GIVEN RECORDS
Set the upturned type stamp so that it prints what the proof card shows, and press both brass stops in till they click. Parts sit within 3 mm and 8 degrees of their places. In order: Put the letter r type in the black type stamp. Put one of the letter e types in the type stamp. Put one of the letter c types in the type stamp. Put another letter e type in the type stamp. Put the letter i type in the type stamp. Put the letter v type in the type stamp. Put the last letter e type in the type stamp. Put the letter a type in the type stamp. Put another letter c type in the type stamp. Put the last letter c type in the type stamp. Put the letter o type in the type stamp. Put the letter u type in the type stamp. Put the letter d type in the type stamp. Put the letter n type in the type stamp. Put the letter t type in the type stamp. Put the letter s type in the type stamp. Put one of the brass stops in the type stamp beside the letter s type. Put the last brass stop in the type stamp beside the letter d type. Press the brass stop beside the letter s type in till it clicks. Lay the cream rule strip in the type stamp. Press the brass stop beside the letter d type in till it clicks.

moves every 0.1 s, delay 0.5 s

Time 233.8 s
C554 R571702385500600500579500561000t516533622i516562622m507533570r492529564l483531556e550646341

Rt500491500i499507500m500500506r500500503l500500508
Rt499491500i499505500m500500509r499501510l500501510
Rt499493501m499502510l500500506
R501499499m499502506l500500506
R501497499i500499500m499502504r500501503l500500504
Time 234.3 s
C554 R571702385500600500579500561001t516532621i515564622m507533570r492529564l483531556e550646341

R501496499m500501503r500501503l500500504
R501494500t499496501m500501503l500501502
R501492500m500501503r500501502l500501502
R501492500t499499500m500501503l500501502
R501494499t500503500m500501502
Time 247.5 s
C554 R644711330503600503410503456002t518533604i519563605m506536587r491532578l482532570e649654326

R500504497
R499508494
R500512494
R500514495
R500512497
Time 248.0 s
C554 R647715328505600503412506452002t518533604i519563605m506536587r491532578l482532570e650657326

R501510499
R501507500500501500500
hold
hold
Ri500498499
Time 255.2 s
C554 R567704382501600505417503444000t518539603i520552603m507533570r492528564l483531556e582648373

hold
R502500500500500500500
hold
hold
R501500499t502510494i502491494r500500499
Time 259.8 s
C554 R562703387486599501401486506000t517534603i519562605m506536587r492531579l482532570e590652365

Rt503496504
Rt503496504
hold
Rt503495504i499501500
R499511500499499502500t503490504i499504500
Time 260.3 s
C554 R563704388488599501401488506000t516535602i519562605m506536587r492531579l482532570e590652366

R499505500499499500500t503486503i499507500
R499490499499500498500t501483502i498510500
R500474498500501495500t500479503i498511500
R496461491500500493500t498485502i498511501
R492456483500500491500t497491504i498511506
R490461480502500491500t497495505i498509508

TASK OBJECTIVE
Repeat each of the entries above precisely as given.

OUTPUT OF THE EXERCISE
Set the upturned type stamp so that it prints what the proof card shows, and press both brass stops in till they click. Parts sit within 3 mm and 8 degrees of their places. In order: Put the letter r type in the black type stamp. Put one of the letter e types in the type stamp. Put one of the letter c types in the type stamp. Put another letter e type in the type stamp. Put the letter i type in the type stamp. Put the letter v type in the type stamp. Put the last letter e type in the type stamp. Put the letter a type in the type stamp. Put another letter c type in the type stamp. Put the last letter c type in the type stamp. Put the letter o type in the type stamp. Put the letter u type in the type stamp. Put the letter d type in the type stamp. Put the letter n type in the type stamp. Put the letter t type in the type stamp. Put the letter s type in the type stamp. Put one of the brass stops in the type stamp beside the letter s type. Put the last brass stop in the type stamp beside the letter d type. Press the brass stop beside the letter s type in till it clicks. Lay the cream rule strip in the type stamp. Press the brass stop beside the letter d type in till it clicks.

moves every 0.1 s, delay 0.5 s

Time 233.8 s
C554 R571702385500600500579500561000t516533622i516562622m507533570r492529564l483531556e550646341

Rt500491500i499507500m500500506r500500503l500500508
Rt499491500i499505500m500500509r499501510l500501510
Rt499493501m499502510l500500506
R501499499m499502506l500500506
R501497499i500499500m499502504r500501503l500500504
Time 234.3 s
C554 R571702385500600500579500561001t516532621i515564622m507533570r492529564l483531556e550646341

R501496499m500501503r500501503l500500504
R501494500t499496501m500501503l500501502
R501492500m500501503r500501502l500501502
R501492500t499499500m500501503l500501502
R501494499t500503500m500501502
Time 247.5 s
C554 R644711330503600503410503456002t518533604i519563605m506536587r491532578l482532570e649654326

R500504497
R499508494
R500512494
R500514495
R500512497
Time 248.0 s
C554 R647715328505600503412506452002t518533604i519563605m506536587r491532578l482532570e650657326

R501510499
R501507500500501500500
hold
hold
Ri500498499
Time 255.2 s
C554 R567704382501600505417503444000t518539603i520552603m507533570r492528564l483531556e582648373

hold
R502500500500500500500
hold
hold
R501500499t502510494i502491494r500500499
Time 259.8 s
C554 R562703387486599501401486506000t517534603i519562605m506536587r492531579l482532570e590652365

Rt503496504
Rt503496504
hold
Rt503495504i499501500
R499511500499499502500t503490504i499504500
Time 260.3 s
C554 R563704388488599501401488506000t516535602i519562605m506536587r492531579l482532570e590652366

R499505500499499500500t503486503i499507500
R499490499499500498500t501483502i498510500
R500474498500501495500t500479503i498511500
R496461491500500493500t498485502i498511501
R492456483500500491500t497491504i498511506
R490461480502500491500t497495505i498509508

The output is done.